The Problems With Identity & Access Management

I am never a fan of being the bearer of dramatic bad news - "this industry is dead!", "that standard is dead!", "why are you doing it that way, that is so 2001!".  Processes, industries and technologies appear, evolve and sometimes disappear at their own natural flow.  If a particular problem and the numerous solutions are under discussion, it probably means at some point, those solutions seemed viable.  Hindsight is a wonderful thing.  With respect to identity and access management, I have seen the area evolve quite rapidly in the last 10 years, pretty much the same way as the database market, the antivirus market, the business intelligence market, the GRC market and so on.  They have all changed.  Whether for the better or worse, is open for discussion, but in my opinion that is an irrelevant discussion, as that is the market which exists today.  You either respond to it, or remove yourself from it.

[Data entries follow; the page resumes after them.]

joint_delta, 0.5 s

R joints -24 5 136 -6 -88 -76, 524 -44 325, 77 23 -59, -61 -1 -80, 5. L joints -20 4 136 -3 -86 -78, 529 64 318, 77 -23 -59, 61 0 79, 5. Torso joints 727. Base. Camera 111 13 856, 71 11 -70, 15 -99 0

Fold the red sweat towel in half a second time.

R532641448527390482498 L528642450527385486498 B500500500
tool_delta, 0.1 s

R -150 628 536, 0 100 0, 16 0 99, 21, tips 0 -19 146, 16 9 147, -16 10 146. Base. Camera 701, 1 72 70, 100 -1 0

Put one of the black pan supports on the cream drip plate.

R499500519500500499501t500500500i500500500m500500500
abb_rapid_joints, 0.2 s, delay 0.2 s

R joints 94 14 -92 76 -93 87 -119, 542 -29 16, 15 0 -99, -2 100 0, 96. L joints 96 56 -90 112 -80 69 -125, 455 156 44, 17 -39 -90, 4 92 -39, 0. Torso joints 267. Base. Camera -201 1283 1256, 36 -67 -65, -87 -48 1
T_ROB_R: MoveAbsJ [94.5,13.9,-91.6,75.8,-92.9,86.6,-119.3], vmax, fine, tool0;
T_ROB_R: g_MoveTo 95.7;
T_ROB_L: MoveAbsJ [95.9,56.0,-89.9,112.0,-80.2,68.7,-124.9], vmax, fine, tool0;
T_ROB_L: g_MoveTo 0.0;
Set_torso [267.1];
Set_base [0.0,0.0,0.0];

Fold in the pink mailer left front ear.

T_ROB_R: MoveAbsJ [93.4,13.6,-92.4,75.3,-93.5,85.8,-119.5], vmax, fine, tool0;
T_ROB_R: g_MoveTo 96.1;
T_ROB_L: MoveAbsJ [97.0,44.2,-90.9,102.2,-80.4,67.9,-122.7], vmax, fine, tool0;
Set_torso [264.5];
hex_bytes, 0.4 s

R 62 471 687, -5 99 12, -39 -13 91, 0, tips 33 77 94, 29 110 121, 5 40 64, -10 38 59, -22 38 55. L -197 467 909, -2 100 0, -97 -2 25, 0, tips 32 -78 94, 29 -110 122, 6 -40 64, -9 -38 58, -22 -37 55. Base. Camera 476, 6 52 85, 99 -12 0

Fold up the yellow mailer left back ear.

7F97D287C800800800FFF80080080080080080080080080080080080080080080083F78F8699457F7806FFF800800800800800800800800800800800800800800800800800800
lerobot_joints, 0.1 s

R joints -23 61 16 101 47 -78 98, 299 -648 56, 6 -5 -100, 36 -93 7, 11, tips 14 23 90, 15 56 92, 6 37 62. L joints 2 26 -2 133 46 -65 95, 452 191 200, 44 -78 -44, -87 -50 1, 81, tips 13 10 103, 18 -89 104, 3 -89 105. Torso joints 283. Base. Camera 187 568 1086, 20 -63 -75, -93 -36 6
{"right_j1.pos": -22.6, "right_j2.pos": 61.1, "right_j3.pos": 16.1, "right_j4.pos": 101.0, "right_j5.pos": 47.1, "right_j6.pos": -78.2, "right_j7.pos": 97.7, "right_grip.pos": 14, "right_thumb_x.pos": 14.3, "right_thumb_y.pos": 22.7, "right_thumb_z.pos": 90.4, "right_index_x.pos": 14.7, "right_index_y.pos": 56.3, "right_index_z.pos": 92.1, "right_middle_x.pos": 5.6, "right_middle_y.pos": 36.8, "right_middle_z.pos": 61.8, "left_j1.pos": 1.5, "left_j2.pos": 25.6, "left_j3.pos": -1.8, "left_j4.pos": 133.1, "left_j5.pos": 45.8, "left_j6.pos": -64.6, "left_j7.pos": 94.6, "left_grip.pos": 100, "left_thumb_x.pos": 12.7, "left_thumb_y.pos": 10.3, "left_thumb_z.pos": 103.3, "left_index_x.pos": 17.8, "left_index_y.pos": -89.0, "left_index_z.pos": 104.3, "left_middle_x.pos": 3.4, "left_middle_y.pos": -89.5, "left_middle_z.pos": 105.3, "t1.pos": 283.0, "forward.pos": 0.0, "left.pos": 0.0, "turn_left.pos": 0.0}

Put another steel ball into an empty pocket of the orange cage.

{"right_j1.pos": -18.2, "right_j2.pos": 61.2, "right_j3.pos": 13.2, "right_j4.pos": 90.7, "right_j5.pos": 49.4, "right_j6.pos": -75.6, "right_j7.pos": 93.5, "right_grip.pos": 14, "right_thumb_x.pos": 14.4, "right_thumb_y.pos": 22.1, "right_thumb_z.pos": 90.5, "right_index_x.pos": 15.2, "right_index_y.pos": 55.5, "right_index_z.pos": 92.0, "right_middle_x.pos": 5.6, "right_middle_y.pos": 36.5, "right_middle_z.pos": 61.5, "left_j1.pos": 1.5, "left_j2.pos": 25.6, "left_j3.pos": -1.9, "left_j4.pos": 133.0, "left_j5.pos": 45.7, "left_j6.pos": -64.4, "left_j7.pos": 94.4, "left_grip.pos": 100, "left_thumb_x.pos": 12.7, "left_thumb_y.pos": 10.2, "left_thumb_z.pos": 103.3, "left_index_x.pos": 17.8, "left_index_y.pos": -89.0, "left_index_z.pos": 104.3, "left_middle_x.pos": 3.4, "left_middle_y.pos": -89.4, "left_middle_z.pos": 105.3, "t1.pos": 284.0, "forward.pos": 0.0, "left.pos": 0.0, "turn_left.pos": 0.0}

Like most middleware based sectors, identity and access management has become a complex, highly optimized monster.  Tools on top of tools, to help you get the most out of tools you purchased long ago and sit at the bottom of the stack.  Projects are long and complex.  Milestones blurred.  Stakeholders come from different spectrums of the organisation, with differing goals and drivers.  Vendors have consolidated and glued together complex suites of legacy solutions, built on different frameworks and with different goals in mind.  The end result?  A confused customer and a raft of splinter point products that claim to offer speed and cost improvements to existing 'legacy' solutions.


The Modern Enterprise

I blogged recently about the so called 'modern' enterprise, and how it has evolved to include facets from the mobile, social and outsourced worlds.  Organisations have faced tremendous issues since 2008 when it comes to profitability, with shrinking markets, lower revenues and more stringent internal cost savings.  All of which, have placed pressure on identifying new and more effective revenue streams, either from developing new products faster, or by extracting more revenue from existing customers, by leveraging company brand and building better, more online focused relationships.  All of these avenues of change, rely heavily on identity management.  Firstly, by allowing things like online client registration to occur rapidly and seamlessly, right through to allowing new approaches such as mobile and cloud to be integrated into a single revenue focused platform.

The long and winding identity road - image taken by Simon Moffatt, New South Wales, AU. 2011
Gone are the days when identity management was simply focused on managing employee access to the corporate directory and email server.  Organisations are now borderless, with a continually connected workforce.  That workforce is also not simply focused on employees either.  The modern enterprise workforce, will contain contractors, freelancer and even consumers themselves.  Bloggers, reviewers, supporters, promoters, content sharers and affiliates, whilst not on the company payroll, help drive revenue through messaging and interaction.  If a platform exists where their identity can be harnessed, a new more agile go to market approach can be developed.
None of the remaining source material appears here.